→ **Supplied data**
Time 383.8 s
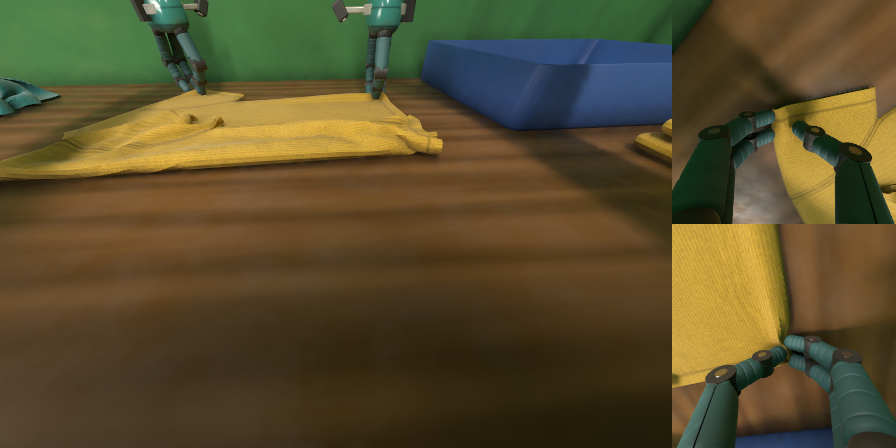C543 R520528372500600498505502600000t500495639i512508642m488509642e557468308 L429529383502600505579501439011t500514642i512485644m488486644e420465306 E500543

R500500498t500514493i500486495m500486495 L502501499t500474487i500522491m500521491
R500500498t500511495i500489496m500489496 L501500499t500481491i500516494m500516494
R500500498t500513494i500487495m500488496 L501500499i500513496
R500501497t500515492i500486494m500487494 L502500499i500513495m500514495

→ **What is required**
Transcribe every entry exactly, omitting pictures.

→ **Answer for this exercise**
Time 383.8 s
C543 R520528372500600498505502600000t500495639i512508642m488509642e557468308 L429529383502600505579501439011t500514642i512485644m488486644e420465306 E500543

R500500498t500514493i500486495m500486495 L502501499t500474487i500522491m500521491
R500500498t500511495i500489496m500489496 L501500499t500481491i500516494m500516494
R500500498t500513494i500487495m500488496 L501500499i500513496
R500501497t500515492i500486494m500487494 L502500499i500513495m500514495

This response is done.